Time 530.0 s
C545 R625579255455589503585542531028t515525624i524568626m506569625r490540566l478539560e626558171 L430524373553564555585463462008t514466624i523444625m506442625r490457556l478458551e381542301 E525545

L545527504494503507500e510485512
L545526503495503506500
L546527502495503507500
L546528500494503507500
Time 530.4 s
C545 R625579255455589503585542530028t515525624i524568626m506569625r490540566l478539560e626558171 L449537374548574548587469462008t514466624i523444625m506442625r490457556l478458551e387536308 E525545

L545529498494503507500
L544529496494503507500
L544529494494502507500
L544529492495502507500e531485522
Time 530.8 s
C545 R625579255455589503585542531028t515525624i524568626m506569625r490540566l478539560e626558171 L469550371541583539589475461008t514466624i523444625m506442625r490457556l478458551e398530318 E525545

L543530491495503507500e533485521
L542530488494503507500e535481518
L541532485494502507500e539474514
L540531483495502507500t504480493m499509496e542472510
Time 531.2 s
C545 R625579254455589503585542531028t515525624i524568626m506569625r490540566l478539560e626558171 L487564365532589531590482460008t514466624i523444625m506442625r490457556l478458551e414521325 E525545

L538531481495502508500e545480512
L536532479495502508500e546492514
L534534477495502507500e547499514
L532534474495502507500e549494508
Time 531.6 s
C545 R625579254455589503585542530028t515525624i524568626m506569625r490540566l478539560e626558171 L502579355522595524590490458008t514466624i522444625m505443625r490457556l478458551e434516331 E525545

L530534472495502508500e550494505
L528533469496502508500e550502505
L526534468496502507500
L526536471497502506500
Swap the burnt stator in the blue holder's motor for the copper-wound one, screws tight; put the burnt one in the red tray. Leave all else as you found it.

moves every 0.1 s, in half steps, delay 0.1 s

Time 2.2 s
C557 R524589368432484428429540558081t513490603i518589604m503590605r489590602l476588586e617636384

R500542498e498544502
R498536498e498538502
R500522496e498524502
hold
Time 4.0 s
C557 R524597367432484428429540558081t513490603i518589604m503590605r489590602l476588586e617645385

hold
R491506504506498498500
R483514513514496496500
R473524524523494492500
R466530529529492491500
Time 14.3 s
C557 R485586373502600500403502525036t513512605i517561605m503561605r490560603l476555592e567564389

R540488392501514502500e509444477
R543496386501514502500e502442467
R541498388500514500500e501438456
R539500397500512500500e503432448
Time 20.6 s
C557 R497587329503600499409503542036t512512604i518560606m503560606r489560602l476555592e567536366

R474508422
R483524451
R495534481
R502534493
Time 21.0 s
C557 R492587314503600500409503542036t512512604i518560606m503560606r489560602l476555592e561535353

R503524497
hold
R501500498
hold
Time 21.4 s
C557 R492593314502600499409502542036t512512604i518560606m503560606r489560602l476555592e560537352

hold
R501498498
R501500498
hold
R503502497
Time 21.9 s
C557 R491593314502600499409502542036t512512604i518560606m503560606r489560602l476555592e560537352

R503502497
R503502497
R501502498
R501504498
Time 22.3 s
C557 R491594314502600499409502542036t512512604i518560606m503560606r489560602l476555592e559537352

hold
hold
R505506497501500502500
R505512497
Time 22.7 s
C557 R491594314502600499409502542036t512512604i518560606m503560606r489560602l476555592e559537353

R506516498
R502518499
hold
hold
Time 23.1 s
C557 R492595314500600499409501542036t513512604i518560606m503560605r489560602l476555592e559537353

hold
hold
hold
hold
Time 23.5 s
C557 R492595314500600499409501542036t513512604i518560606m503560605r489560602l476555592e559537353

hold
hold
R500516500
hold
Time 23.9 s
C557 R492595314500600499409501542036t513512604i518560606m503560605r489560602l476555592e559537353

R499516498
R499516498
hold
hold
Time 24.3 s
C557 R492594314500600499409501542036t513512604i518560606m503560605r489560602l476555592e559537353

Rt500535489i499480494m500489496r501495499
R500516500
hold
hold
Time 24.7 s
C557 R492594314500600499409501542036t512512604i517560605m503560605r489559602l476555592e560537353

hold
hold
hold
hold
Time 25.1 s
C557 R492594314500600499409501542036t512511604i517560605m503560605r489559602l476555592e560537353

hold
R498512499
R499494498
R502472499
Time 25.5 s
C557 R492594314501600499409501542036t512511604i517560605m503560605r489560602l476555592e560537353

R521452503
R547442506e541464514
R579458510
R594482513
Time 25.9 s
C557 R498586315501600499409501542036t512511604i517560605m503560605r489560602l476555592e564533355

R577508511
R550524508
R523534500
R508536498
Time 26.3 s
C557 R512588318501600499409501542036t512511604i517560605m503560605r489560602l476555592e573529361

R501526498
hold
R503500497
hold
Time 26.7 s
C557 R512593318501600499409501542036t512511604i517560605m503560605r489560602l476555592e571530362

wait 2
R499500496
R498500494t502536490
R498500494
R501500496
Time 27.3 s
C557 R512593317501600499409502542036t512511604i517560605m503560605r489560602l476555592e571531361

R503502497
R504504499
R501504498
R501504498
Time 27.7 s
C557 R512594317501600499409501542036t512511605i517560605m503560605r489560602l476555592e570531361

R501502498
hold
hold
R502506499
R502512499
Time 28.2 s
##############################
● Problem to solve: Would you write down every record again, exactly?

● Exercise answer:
Time 530.0 s
C545 R625579255455589503585542531028t515525624i524568626m506569625r490540566l478539560e626558171 L430524373553564555585463462008t514466624i523444625m506442625r490457556l478458551e381542301 E525545

L545527504494503507500e510485512
L545526503495503506500
L546527502495503507500
L546528500494503507500
Time 530.4 s
C545 R625579255455589503585542530028t515525624i524568626m506569625r490540566l478539560e626558171 L449537374548574548587469462008t514466624i523444625m506442625r490457556l478458551e387536308 E525545

L545529498494503507500
L544529496494503507500
L544529494494502507500
L544529492495502507500e531485522
Time 530.8 s
C545 R625579255455589503585542531028t515525624i524568626m506569625r490540566l478539560e626558171 L469550371541583539589475461008t514466624i523444625m506442625r490457556l478458551e398530318 E525545

L543530491495503507500e533485521
L542530488494503507500e535481518
L541532485494502507500e539474514
L540531483495502507500t504480493m499509496e542472510
Time 531.2 s
C545 R625579254455589503585542531028t515525624i524568626m506569625r490540566l478539560e626558171 L487564365532589531590482460008t514466624i523444625m506442625r490457556l478458551e414521325 E525545

L538531481495502508500e545480512
L536532479495502508500e546492514
L534534477495502507500e547499514
L532534474495502507500e549494508
Time 531.6 s
C545 R625579254455589503585542530028t515525624i524568626m506569625r490540566l478539560e626558171 L502579355522595524590490458008t514466624i522444625m505443625r490457556l478458551e434516331 E525545

L530534472495502508500e550494505
L528533469496502508500e550502505
L526534468496502507500
L526536471497502506500
Swap the burnt stator in the blue holder's motor for the copper-wound one, screws tight; put the burnt one in the red tray. Leave all else as you found it.

moves every 0.1 s, in half steps, delay 0.1 s

Time 2.2 s
C557 R524589368432484428429540558081t513490603i518589604m503590605r489590602l476588586e617636384

R500542498e498544502
R498536498e498538502
R500522496e498524502
hold
Time 4.0 s
C557 R524597367432484428429540558081t513490603i518589604m503590605r489590602l476588586e617645385

hold
R491506504506498498500
R483514513514496496500
R473524524523494492500
R466530529529492491500
Time 14.3 s
C557 R485586373502600500403502525036t513512605i517561605m503561605r490560603l476555592e567564389

R540488392501514502500e509444477
R543496386501514502500e502442467
R541498388500514500500e501438456
R539500397500512500500e503432448
Time 20.6 s
C557 R497587329503600499409503542036t512512604i518560606m503560606r489560602l476555592e567536366

R474508422
R483524451
R495534481
R502534493
Time 21.0 s
C557 R492587314503600500409503542036t512512604i518560606m503560606r489560602l476555592e561535353

R503524497
hold
R501500498
hold
Time 21.4 s
C557 R492593314502600499409502542036t512512604i518560606m503560606r489560602l476555592e560537352

hold
R501498498
R501500498
hold
R503502497
Time 21.9 s
C557 R491593314502600499409502542036t512512604i518560606m503560606r489560602l476555592e560537352

R503502497
R503502497
R501502498
R501504498
Time 22.3 s
C557 R491594314502600499409502542036t512512604i518560606m503560606r489560602l476555592e559537352

hold
hold
R505506497501500502500
R505512497
Time 22.7 s
C557 R491594314502600499409502542036t512512604i518560606m503560606r489560602l476555592e559537353

R506516498
R502518499
hold
hold
Time 23.1 s
C557 R492595314500600499409501542036t513512604i518560606m503560605r489560602l476555592e559537353

hold
hold
hold
hold
Time 23.5 s
C557 R492595314500600499409501542036t513512604i518560606m503560605r489560602l476555592e559537353

hold
hold
R500516500
hold
Time 23.9 s
C557 R492595314500600499409501542036t513512604i518560606m503560605r489560602l476555592e559537353

R499516498
R499516498
hold
hold
Time 24.3 s
C557 R492594314500600499409501542036t513512604i518560606m503560605r489560602l476555592e559537353

Rt500535489i499480494m500489496r501495499
R500516500
hold
hold
Time 24.7 s
C557 R492594314500600499409501542036t512512604i517560605m503560605r489559602l476555592e560537353

hold
hold
hold
hold
Time 25.1 s
C557 R492594314500600499409501542036t512511604i517560605m503560605r489559602l476555592e560537353

hold
R498512499
R499494498
R502472499
Time 25.5 s
C557 R492594314501600499409501542036t512511604i517560605m503560605r489560602l476555592e560537353

R521452503
R547442506e541464514
R579458510
R594482513
Time 25.9 s
C557 R498586315501600499409501542036t512511604i517560605m503560605r489560602l476555592e564533355

R577508511
R550524508
R523534500
R508536498
Time 26.3 s
C557 R512588318501600499409501542036t512511604i517560605m503560605r489560602l476555592e573529361

R501526498
hold
R503500497
hold
Time 26.7 s
C557 R512593318501600499409501542036t512511604i517560605m503560605r489560602l476555592e571530362

wait 2
R499500496
R498500494t502536490
R498500494
R501500496
Time 27.3 s
C557 R512593317501600499409502542036t512511604i517560605m503560605r489560602l476555592e571531361

R503502497
R504504499
R501504498
R501504498
Time 27.7 s
C557 R512594317501600499409501542036t512511605i517560605m503560605r489560602l476555592e570531361

R501502498
hold
hold
R502506499
R502512499
Time 28.2 s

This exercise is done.